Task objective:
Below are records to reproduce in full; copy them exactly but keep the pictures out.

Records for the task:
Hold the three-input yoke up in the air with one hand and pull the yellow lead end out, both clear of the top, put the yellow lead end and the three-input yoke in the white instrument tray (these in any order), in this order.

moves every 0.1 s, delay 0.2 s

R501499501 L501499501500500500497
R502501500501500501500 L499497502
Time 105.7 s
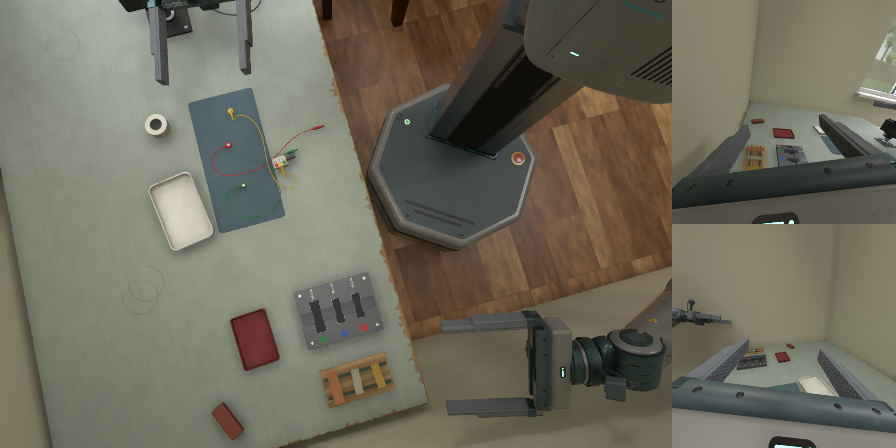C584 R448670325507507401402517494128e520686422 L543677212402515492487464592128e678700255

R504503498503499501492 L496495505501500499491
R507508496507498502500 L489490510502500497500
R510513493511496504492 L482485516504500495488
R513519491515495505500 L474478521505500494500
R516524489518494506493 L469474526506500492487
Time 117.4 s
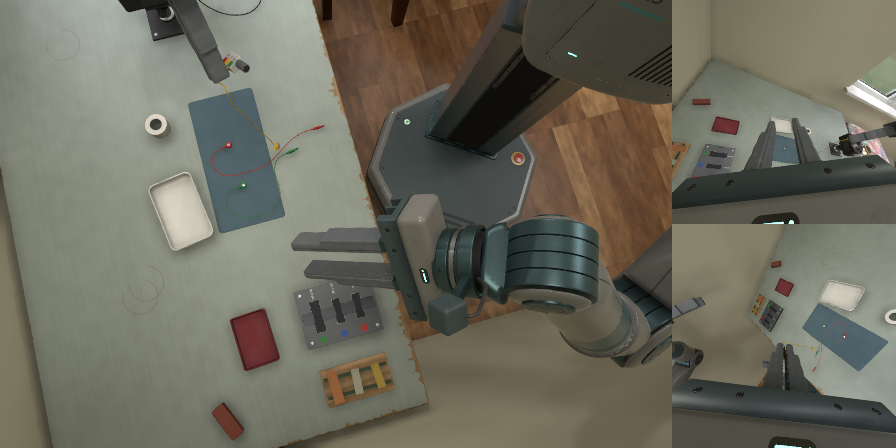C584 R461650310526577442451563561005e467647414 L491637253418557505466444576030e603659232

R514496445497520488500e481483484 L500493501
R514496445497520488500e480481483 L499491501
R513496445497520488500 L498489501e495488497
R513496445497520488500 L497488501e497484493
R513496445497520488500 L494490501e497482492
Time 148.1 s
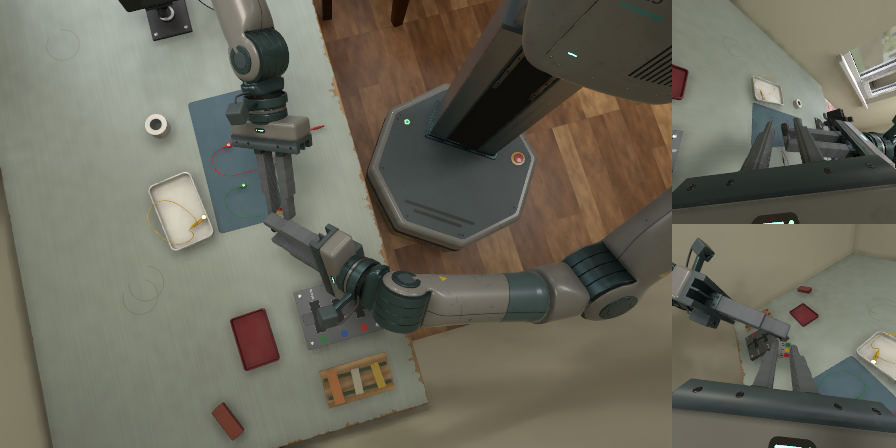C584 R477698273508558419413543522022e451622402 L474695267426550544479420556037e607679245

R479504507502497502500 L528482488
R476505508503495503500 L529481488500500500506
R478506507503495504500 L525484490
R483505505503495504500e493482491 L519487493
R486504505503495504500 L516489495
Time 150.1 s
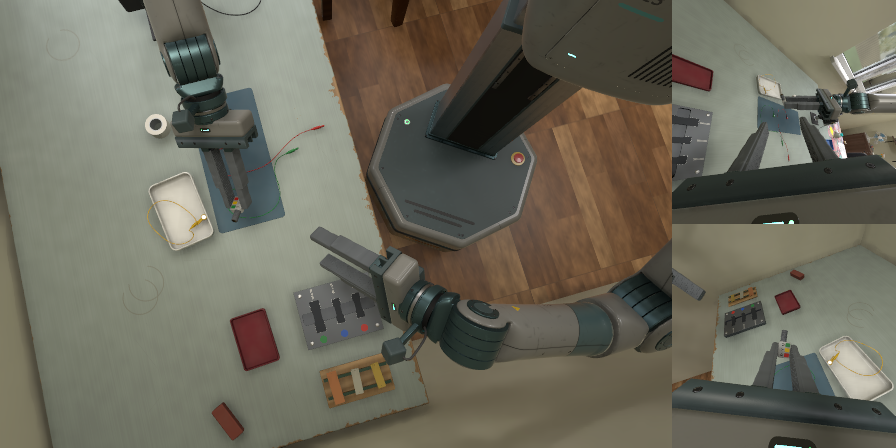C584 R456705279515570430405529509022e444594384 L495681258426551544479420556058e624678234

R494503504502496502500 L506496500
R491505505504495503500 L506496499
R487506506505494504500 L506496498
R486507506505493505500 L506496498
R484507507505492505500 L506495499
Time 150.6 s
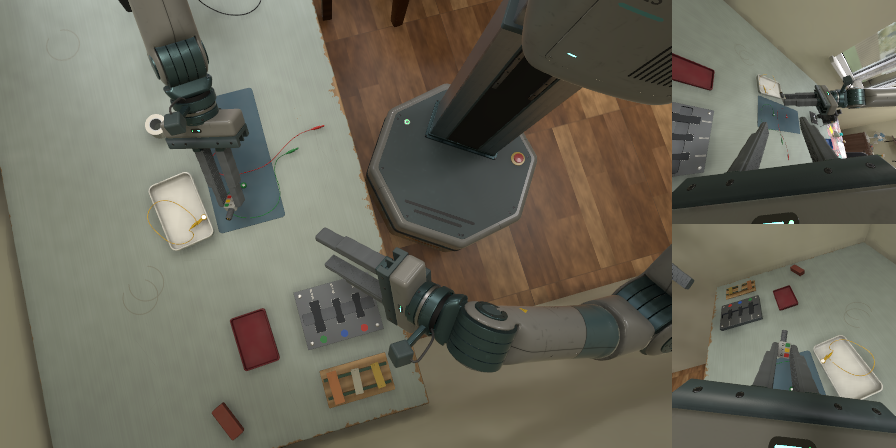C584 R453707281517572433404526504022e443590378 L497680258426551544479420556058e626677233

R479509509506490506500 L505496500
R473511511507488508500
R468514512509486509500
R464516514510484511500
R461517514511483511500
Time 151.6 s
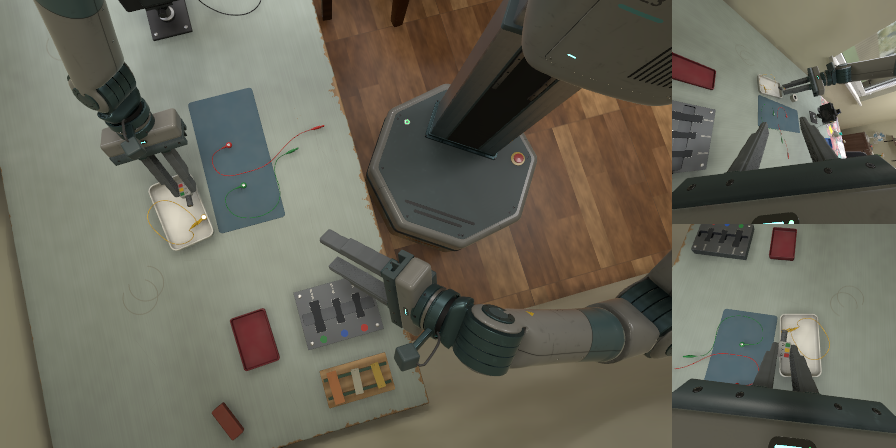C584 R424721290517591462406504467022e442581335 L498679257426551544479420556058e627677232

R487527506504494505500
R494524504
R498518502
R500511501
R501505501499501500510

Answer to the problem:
Hold the three-input yoke up in the air with one hand and pull the yellow lead end out, both clear of the top, put the yellow lead end and the three-input yoke in the white instrument tray (these in any order), in this order.

moves every 0.1 s, delay 0.2 s

R501499501 L501499501500500500497
R502501500501500501500 L499497502
Time 105.7 s
C584 R448670325507507401402517494128e520686422 L543677212402515492487464592128e678700255

R504503498503499501492 L496495505501500499491
R507508496507498502500 L489490510502500497500
R510513493511496504492 L482485516504500495488
R513519491515495505500 L474478521505500494500
R516524489518494506493 L469474526506500492487
Time 117.4 s
C584 R461650310526577442451563561005e467647414 L491637253418557505466444576030e603659232

R514496445497520488500e481483484 L500493501
R514496445497520488500e480481483 L499491501
R513496445497520488500 L498489501e495488497
R513496445497520488500 L497488501e497484493
R513496445497520488500 L494490501e497482492
Time 148.1 s
C584 R477698273508558419413543522022e451622402 L474695267426550544479420556037e607679245

R479504507502497502500 L528482488
R476505508503495503500 L529481488500500500506
R478506507503495504500 L525484490
R483505505503495504500e493482491 L519487493
R486504505503495504500 L516489495
Time 150.1 s
C584 R456705279515570430405529509022e444594384 L495681258426551544479420556058e624678234

R494503504502496502500 L506496500
R491505505504495503500 L506496499
R487506506505494504500 L506496498
R486507506505493505500 L506496498
R484507507505492505500 L506495499
Time 150.6 s
C584 R453707281517572433404526504022e443590378 L497680258426551544479420556058e626677233

R479509509506490506500 L505496500
R473511511507488508500
R468514512509486509500
R464516514510484511500
R461517514511483511500
Time 151.6 s
C584 R424721290517591462406504467022e442581335 L498679257426551544479420556058e627677232

R487527506504494505500
R494524504
R498518502
R500511501
R501505501499501500510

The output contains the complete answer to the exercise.